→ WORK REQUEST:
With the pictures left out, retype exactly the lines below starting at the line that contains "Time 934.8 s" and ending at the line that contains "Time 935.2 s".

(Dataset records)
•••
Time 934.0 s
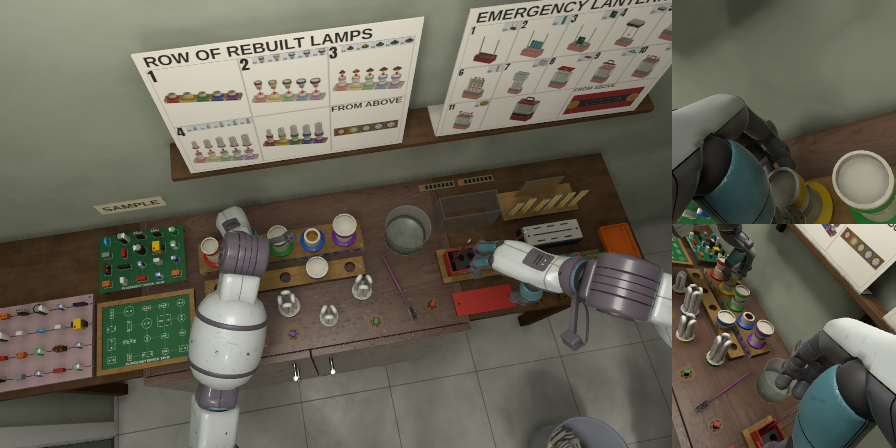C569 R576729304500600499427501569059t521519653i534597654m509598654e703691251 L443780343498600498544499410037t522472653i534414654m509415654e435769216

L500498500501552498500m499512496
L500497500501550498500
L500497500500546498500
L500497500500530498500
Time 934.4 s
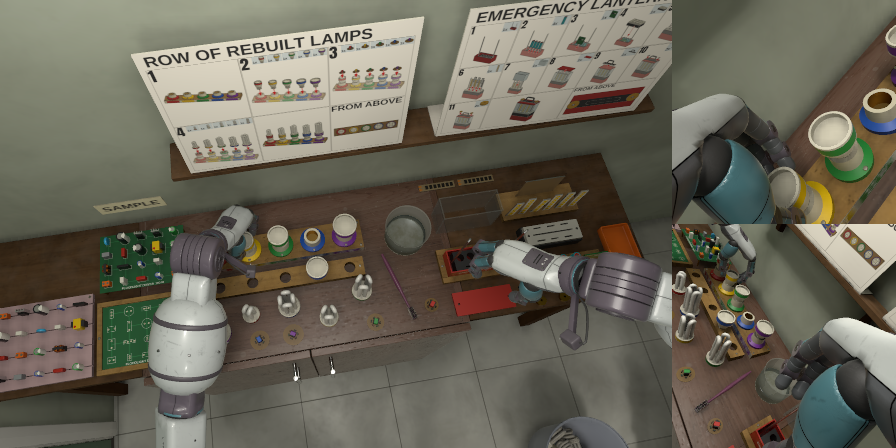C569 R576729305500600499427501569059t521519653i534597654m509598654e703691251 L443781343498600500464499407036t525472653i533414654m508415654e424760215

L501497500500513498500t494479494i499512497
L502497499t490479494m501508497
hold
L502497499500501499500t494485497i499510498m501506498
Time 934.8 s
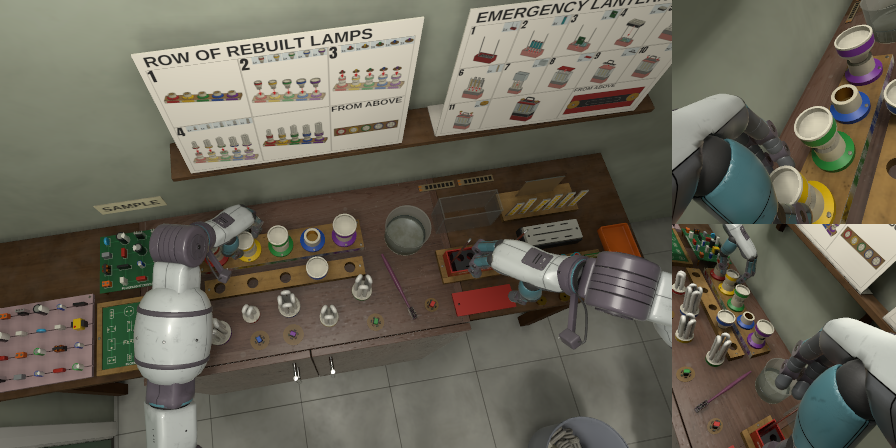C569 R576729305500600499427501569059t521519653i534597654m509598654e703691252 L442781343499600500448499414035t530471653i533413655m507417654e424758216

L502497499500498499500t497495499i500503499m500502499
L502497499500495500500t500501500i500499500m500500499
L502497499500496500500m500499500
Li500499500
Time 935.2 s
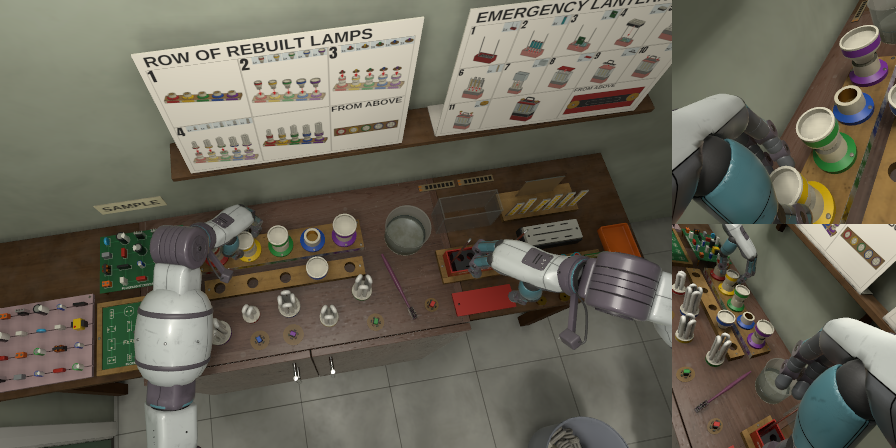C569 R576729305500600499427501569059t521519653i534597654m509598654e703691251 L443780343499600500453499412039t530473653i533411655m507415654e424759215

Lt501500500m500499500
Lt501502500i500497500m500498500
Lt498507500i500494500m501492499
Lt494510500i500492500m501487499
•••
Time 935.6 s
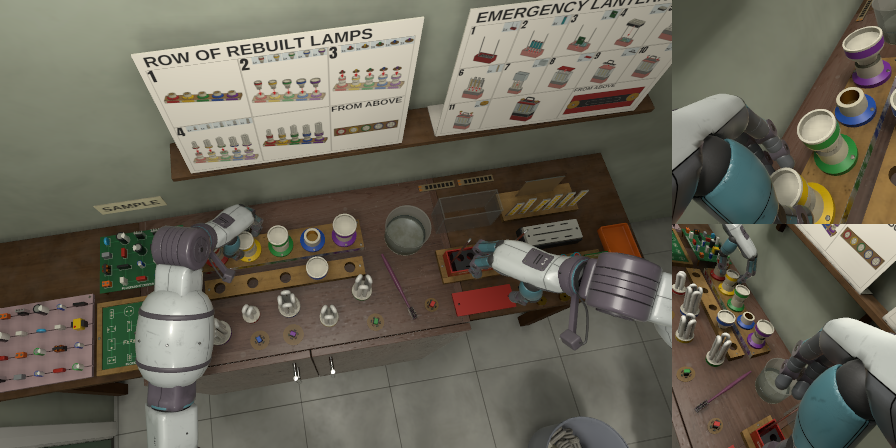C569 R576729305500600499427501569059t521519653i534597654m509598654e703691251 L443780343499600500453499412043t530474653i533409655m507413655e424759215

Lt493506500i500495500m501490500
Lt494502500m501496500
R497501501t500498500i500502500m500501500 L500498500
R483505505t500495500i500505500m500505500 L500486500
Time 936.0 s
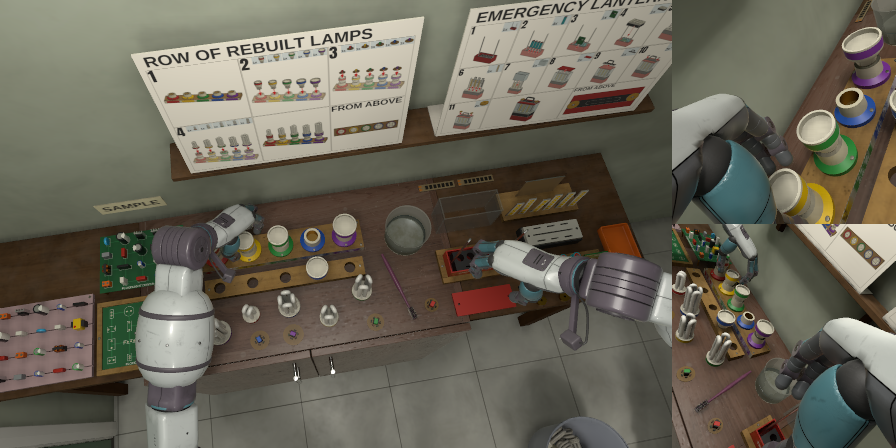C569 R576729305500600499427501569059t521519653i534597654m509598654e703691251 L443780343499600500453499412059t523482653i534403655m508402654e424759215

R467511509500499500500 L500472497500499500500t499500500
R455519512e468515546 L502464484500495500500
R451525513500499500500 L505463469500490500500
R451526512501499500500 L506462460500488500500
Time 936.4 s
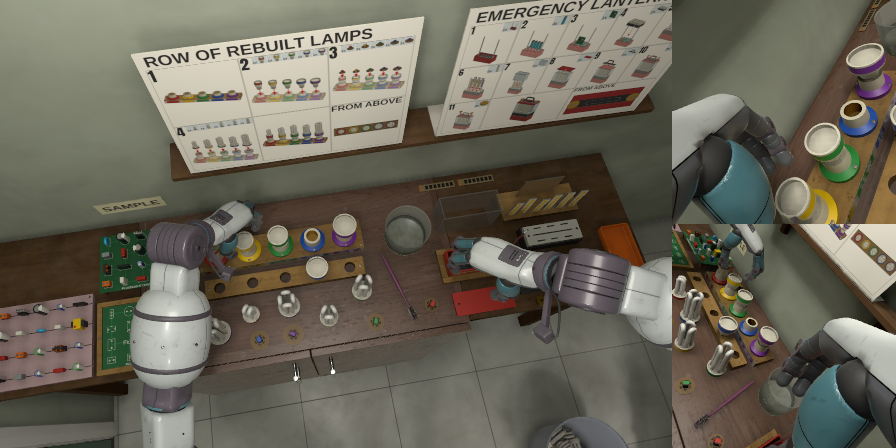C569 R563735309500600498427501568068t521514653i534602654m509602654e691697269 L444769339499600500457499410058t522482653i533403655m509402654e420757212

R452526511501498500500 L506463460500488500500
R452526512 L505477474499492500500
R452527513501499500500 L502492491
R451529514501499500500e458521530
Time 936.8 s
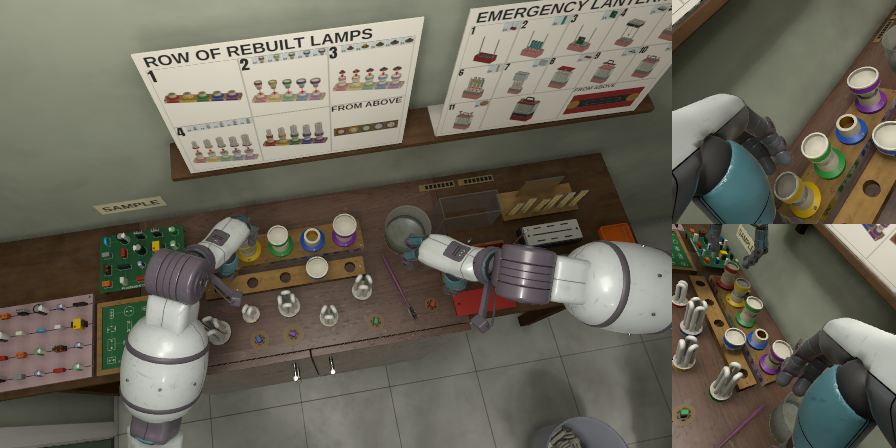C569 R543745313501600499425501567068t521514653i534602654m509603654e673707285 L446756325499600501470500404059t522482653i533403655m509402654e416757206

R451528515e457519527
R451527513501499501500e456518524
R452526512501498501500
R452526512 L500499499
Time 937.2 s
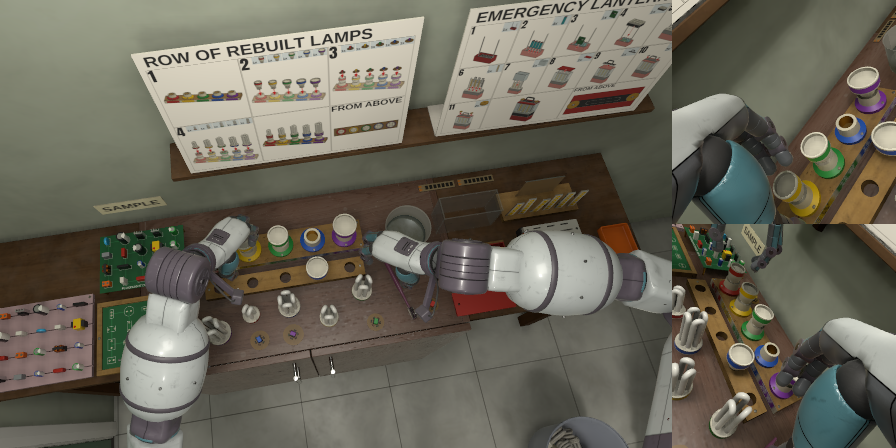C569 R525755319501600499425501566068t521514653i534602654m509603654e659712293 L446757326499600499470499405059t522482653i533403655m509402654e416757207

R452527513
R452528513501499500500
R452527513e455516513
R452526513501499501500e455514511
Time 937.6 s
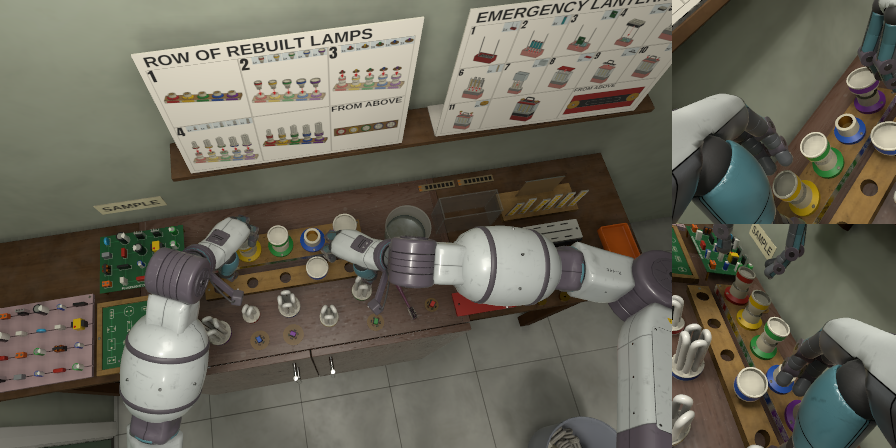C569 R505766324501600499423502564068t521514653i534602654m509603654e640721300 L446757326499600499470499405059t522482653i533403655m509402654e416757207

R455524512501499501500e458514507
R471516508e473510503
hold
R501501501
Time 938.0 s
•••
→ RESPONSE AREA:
Time 934.8 s
C569 R576729305500600499427501569059t521519653i534597654m509598654e703691252 L442781343499600500448499414035t530471653i533413655m507417654e424758216

L502497499500498499500t497495499i500503499m500502499
L502497499500495500500t500501500i500499500m500500499
L502497499500496500500m500499500
Li500499500
Time 935.2 s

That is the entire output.